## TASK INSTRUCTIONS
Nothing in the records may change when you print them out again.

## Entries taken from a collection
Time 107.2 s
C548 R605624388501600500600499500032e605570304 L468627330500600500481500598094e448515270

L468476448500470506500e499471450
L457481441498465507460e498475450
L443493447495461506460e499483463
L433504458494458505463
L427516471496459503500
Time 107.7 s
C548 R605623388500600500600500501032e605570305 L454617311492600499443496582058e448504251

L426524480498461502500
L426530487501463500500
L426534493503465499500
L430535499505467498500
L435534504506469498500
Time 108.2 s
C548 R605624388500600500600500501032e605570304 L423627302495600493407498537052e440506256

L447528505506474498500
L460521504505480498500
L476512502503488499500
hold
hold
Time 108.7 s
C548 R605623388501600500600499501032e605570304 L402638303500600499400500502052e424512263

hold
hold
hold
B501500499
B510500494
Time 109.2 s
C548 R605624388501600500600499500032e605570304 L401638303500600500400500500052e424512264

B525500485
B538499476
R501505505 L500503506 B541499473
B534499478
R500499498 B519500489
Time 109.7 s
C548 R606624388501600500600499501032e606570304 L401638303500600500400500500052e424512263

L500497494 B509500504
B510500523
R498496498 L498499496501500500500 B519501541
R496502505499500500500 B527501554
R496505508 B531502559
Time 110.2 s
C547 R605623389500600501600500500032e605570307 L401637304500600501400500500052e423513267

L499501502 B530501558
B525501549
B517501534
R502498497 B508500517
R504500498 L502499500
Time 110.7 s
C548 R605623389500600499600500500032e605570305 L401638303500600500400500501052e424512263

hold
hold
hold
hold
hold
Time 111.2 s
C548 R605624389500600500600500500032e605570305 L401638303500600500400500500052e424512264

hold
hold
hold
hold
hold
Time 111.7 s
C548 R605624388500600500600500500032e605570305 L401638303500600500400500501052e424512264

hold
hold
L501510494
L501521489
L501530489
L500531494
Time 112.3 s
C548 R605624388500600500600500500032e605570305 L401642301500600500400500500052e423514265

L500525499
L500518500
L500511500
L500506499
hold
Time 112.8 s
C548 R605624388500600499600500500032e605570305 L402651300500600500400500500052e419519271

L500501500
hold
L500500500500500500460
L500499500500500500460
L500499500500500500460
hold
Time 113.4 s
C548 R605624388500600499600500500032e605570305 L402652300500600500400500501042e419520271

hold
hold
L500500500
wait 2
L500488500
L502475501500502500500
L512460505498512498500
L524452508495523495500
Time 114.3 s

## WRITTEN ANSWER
Time 107.2 s
C548 R605624388501600500600499500032e605570304 L468627330500600500481500598094e448515270

L468476448500470506500e499471450
L457481441498465507460e498475450
L443493447495461506460e499483463
L433504458494458505463
L427516471496459503500
Time 107.7 s
C548 R605623388500600500600500501032e605570305 L454617311492600499443496582058e448504251

L426524480498461502500
L426530487501463500500
L426534493503465499500
L430535499505467498500
L435534504506469498500
Time 108.2 s
C548 R605624388500600500600500501032e605570304 L423627302495600493407498537052e440506256

L447528505506474498500
L460521504505480498500
L476512502503488499500
hold
hold
Time 108.7 s
C548 R605623388501600500600499501032e605570304 L402638303500600499400500502052e424512263

hold
hold
hold
B501500499
B510500494
Time 109.2 s
C548 R605624388501600500600499500032e605570304 L401638303500600500400500500052e424512264

B525500485
B538499476
R501505505 L500503506 B541499473
B534499478
R500499498 B519500489
Time 109.7 s
C548 R606624388501600500600499501032e606570304 L401638303500600500400500500052e424512263

L500497494 B509500504
B510500523
R498496498 L498499496501500500500 B519501541
R496502505499500500500 B527501554
R496505508 B531502559
Time 110.2 s
C547 R605623389500600501600500500032e605570307 L401637304500600501400500500052e423513267

L499501502 B530501558
B525501549
B517501534
R502498497 B508500517
R504500498 L502499500
Time 110.7 s
C548 R605623389500600499600500500032e605570305 L401638303500600500400500501052e424512263

hold
hold
hold
hold
hold
Time 111.2 s
C548 R605624389500600500600500500032e605570305 L401638303500600500400500500052e424512264

hold
hold
hold
hold
hold
Time 111.7 s
C548 R605624388500600500600500500032e605570305 L401638303500600500400500501052e424512264

hold
hold
L501510494
L501521489
L501530489
L500531494
Time 112.3 s
C548 R605624388500600500600500500032e605570305 L401642301500600500400500500052e423514265

L500525499
L500518500
L500511500
L500506499
hold
Time 112.8 s
C548 R605624388500600499600500500032e605570305 L402651300500600500400500500052e419519271

L500501500
hold
L500500500500500500460
L500499500500500500460
L500499500500500500460
hold
Time 113.4 s
C548 R605624388500600499600500500032e605570305 L402652300500600500400500501042e419520271

hold
hold
L500500500
wait 2
L500488500
L502475501500502500500
L512460505498512498500
L524452508495523495500
Time 114.3 s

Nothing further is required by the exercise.